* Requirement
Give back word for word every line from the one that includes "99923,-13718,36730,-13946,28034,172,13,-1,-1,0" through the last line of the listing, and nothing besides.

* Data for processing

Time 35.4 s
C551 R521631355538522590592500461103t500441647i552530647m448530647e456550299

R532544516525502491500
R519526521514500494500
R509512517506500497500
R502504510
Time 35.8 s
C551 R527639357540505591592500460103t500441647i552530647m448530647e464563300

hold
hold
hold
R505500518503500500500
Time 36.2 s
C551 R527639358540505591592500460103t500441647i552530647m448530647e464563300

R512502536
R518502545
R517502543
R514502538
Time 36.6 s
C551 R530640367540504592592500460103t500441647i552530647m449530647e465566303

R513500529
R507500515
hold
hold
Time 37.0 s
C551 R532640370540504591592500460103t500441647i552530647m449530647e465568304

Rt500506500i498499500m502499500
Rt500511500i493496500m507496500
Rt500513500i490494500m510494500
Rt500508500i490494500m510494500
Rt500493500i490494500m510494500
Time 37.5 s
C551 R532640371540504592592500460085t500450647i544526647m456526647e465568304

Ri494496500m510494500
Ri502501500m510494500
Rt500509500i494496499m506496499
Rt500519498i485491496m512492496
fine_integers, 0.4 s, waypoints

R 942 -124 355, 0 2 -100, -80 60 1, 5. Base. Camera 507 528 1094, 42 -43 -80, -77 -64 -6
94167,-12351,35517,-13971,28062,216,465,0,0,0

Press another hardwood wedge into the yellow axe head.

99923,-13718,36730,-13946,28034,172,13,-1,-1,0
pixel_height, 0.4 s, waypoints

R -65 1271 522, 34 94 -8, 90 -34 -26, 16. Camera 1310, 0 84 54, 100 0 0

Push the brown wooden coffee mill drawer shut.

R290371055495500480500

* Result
99923,-13718,36730,-13946,28034,172,13,-1,-1,0
pixel_height, 0.4 s, waypoints

R -65 1271 522, 34 94 -8, 90 -34 -26, 16. Camera 1310, 0 84 54, 100 0 0

Push the brown wooden coffee mill drawer shut.

R290371055495500480500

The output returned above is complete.